La Torre de Wayreth (18 page)

—Déjalos entrar —dijo Barrigón.

—No, no —se negó el tercero, al que Raistlin había apodado Flaco.

Raistlin se abrió camino entre los montones de legajos hasta la puerta, que estaba abierta de par en par. Lenta y sigilosamente, casi cerró la puerta, dejando una rendija por la que poder espiar.

Los golpes y los gritos no habían cesado, mientras discutían los Túnicas Negras. Al final, Nariz Torcida decidió que debían abrir. Su razonamiento consistía en que si no lo hacían, los guardias tirarían abajo la puerta y los Túnicas Negras tendrían que pagar los desperfectos al casero.

Raistlin seguía observando por la rendija de la puerta.
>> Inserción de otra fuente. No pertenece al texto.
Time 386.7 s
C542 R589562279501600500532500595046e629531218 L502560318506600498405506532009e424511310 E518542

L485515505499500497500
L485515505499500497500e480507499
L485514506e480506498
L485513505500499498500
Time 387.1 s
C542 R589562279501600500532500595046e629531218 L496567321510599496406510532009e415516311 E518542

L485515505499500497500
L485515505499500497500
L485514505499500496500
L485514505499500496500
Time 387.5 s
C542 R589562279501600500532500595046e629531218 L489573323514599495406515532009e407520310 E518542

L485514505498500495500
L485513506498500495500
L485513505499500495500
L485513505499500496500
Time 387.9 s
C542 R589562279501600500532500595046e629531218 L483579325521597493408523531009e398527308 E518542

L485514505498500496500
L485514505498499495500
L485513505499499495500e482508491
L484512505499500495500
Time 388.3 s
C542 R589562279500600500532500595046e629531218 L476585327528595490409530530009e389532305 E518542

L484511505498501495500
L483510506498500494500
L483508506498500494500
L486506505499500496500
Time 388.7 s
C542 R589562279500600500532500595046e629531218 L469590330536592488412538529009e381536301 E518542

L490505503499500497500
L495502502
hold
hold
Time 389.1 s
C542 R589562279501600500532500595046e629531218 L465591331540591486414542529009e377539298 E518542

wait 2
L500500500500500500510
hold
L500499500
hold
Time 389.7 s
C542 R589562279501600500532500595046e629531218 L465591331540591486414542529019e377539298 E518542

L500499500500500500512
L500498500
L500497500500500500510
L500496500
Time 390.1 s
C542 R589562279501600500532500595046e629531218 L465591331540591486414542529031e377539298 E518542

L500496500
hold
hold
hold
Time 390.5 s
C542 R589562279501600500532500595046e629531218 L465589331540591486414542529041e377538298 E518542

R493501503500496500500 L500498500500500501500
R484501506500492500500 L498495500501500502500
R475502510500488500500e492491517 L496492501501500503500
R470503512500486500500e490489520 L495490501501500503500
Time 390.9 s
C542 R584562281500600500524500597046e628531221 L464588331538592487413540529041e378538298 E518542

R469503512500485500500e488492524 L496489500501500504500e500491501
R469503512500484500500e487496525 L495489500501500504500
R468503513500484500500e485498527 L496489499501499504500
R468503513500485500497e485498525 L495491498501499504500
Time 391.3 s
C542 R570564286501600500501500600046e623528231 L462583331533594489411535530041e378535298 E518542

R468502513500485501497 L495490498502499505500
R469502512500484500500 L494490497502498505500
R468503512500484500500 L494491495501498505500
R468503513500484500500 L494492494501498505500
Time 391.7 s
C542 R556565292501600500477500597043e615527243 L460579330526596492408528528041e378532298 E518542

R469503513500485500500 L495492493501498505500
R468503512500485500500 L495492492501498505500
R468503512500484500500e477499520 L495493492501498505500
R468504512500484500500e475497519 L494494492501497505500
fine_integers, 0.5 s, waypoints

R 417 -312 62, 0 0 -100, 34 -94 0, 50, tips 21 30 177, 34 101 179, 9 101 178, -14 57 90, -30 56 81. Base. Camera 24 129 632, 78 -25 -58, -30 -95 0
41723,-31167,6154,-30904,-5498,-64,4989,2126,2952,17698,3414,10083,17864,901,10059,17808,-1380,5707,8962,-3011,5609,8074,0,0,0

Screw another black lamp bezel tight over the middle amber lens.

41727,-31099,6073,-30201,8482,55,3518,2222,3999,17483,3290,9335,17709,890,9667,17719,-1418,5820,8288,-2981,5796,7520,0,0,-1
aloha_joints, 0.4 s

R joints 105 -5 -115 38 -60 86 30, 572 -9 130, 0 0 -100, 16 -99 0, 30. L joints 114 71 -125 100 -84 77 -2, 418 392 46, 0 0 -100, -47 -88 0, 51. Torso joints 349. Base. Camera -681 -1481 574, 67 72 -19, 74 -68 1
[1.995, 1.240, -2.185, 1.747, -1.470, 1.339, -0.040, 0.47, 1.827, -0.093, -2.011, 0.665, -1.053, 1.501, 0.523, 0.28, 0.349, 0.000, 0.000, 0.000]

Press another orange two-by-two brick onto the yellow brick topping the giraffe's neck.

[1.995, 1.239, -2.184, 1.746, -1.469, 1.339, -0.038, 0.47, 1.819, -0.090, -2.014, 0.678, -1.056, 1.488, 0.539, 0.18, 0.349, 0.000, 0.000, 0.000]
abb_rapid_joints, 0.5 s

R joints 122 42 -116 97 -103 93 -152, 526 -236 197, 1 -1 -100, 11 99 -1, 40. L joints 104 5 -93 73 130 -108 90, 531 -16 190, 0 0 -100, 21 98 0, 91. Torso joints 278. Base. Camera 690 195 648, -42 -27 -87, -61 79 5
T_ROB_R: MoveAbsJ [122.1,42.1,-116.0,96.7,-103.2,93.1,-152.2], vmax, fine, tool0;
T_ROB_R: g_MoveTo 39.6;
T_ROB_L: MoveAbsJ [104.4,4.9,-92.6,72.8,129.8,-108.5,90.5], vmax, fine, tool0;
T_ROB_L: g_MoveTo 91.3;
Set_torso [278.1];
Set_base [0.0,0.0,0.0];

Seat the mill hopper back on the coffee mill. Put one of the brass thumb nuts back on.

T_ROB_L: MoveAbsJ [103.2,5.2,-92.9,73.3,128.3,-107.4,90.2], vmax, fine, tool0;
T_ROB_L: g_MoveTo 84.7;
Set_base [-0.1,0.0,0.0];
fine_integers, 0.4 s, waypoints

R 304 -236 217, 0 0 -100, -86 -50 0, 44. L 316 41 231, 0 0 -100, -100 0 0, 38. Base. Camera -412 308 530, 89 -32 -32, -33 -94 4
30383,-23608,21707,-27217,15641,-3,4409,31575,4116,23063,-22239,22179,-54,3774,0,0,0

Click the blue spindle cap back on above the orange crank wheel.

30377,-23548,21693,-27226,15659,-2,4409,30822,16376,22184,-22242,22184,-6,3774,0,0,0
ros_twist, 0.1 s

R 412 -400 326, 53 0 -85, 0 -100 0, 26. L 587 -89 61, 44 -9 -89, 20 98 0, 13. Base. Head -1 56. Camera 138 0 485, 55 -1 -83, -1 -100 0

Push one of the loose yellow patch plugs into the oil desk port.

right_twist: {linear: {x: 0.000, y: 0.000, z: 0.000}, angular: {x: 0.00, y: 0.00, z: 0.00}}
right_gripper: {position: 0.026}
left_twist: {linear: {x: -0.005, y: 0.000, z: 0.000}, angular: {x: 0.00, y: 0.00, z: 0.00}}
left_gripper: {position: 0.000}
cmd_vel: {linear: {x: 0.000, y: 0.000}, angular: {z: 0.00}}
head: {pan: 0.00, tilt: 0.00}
Entró un destacamento de draconianos. Sus garras dejaban surcos en la madera de los escalones.

—Soy el comandante Slith —ladró uno de ellos—. Tengo órdenes de registrar este establecimiento.

—¿Registrar? ¿Para qué? Esto es un escándalo —protestó Nariz Torcida con voz temblorosa.

—Ha llegado al conocimiento de la reina Takhisis que un objeto mágico muy poderoso y potencialmente peligroso ha entrado en Neraka —anunció con voz retumbante el comandante Slith—. Como ya sabéis, la ley obliga a que todos los objetos mágicos sean llevados al templo para su evaluación y registro. Aquellos objetos que se consideren una amenaza para las gentes de bien de Neraka serán confiscados en nombre de la seguridad pública.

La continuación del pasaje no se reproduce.